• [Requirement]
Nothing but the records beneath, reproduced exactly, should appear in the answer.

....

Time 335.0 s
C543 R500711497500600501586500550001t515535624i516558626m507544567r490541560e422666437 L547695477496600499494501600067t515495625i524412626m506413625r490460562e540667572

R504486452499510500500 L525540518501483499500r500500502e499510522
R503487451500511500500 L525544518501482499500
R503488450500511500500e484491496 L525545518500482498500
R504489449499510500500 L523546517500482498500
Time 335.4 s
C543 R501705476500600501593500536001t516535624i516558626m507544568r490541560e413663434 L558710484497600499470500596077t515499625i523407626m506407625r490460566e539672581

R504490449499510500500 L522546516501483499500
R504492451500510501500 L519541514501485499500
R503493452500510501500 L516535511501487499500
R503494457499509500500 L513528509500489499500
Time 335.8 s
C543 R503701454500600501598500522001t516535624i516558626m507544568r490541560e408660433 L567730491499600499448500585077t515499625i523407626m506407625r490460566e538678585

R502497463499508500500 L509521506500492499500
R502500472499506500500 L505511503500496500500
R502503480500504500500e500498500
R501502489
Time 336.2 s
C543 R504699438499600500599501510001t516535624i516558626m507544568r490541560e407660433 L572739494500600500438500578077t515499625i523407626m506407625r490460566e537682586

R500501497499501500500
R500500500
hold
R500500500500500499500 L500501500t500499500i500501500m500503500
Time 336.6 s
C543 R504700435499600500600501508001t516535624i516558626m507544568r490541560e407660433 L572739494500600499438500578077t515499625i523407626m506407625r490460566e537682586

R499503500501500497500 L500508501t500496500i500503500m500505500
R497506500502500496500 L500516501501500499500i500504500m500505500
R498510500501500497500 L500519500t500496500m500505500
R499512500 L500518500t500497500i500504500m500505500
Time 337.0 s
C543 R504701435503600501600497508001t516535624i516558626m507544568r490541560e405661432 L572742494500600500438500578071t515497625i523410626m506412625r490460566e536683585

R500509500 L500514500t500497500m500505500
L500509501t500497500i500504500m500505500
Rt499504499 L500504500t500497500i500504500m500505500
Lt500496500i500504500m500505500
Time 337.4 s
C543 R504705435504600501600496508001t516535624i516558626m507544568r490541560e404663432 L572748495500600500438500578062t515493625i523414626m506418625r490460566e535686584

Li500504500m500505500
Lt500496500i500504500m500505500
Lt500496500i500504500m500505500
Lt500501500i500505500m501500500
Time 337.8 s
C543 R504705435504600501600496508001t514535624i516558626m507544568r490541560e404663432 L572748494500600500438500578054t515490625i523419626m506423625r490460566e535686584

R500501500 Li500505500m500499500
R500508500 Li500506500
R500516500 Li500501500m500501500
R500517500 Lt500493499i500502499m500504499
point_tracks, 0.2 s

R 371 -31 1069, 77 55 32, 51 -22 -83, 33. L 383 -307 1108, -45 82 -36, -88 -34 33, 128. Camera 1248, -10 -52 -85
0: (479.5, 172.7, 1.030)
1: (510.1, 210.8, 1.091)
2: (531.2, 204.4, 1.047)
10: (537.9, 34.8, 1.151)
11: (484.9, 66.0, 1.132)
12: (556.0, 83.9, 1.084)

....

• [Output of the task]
Time 335.0 s
C543 R500711497500600501586500550001t515535624i516558626m507544567r490541560e422666437 L547695477496600499494501600067t515495625i524412626m506413625r490460562e540667572

R504486452499510500500 L525540518501483499500r500500502e499510522
R503487451500511500500 L525544518501482499500
R503488450500511500500e484491496 L525545518500482498500
R504489449499510500500 L523546517500482498500
Time 335.4 s
C543 R501705476500600501593500536001t516535624i516558626m507544568r490541560e413663434 L558710484497600499470500596077t515499625i523407626m506407625r490460566e539672581

R504490449499510500500 L522546516501483499500
R504492451500510501500 L519541514501485499500
R503493452500510501500 L516535511501487499500
R503494457499509500500 L513528509500489499500
Time 335.8 s
C543 R503701454500600501598500522001t516535624i516558626m507544568r490541560e408660433 L567730491499600499448500585077t515499625i523407626m506407625r490460566e538678585

R502497463499508500500 L509521506500492499500
R502500472499506500500 L505511503500496500500
R502503480500504500500e500498500
R501502489
Time 336.2 s
C543 R504699438499600500599501510001t516535624i516558626m507544568r490541560e407660433 L572739494500600500438500578077t515499625i523407626m506407625r490460566e537682586

R500501497499501500500
R500500500
hold
R500500500500500499500 L500501500t500499500i500501500m500503500
Time 336.6 s
C543 R504700435499600500600501508001t516535624i516558626m507544568r490541560e407660433 L572739494500600499438500578077t515499625i523407626m506407625r490460566e537682586

R499503500501500497500 L500508501t500496500i500503500m500505500
R497506500502500496500 L500516501501500499500i500504500m500505500
R498510500501500497500 L500519500t500496500m500505500
R499512500 L500518500t500497500i500504500m500505500
Time 337.0 s
C543 R504701435503600501600497508001t516535624i516558626m507544568r490541560e405661432 L572742494500600500438500578071t515497625i523410626m506412625r490460566e536683585

R500509500 L500514500t500497500m500505500
L500509501t500497500i500504500m500505500
Rt499504499 L500504500t500497500i500504500m500505500
Lt500496500i500504500m500505500
Time 337.4 s
C543 R504705435504600501600496508001t516535624i516558626m507544568r490541560e404663432 L572748495500600500438500578062t515493625i523414626m506418625r490460566e535686584

Li500504500m500505500
Lt500496500i500504500m500505500
Lt500496500i500504500m500505500
Lt500501500i500505500m501500500
Time 337.8 s
C543 R504705435504600501600496508001t514535624i516558626m507544568r490541560e404663432 L572748494500600500438500578054t515490625i523419626m506423625r490460566e535686584

R500501500 Li500505500m500499500
R500508500 Li500506500
R500516500 Li500501500m500501500
R500517500 Lt500493499i500502499m500504499
point_tracks, 0.2 s

R 371 -31 1069, 77 55 32, 51 -22 -83, 33. L 383 -307 1108, -45 82 -36, -88 -34 33, 128. Camera 1248, -10 -52 -85
0: (479.5, 172.7, 1.030)
1: (510.1, 210.8, 1.091)
2: (531.2, 204.4, 1.047)
10: (537.9, 34.8, 1.151)
11: (484.9, 66.0, 1.132)
12: (556.0, 83.9, 1.084)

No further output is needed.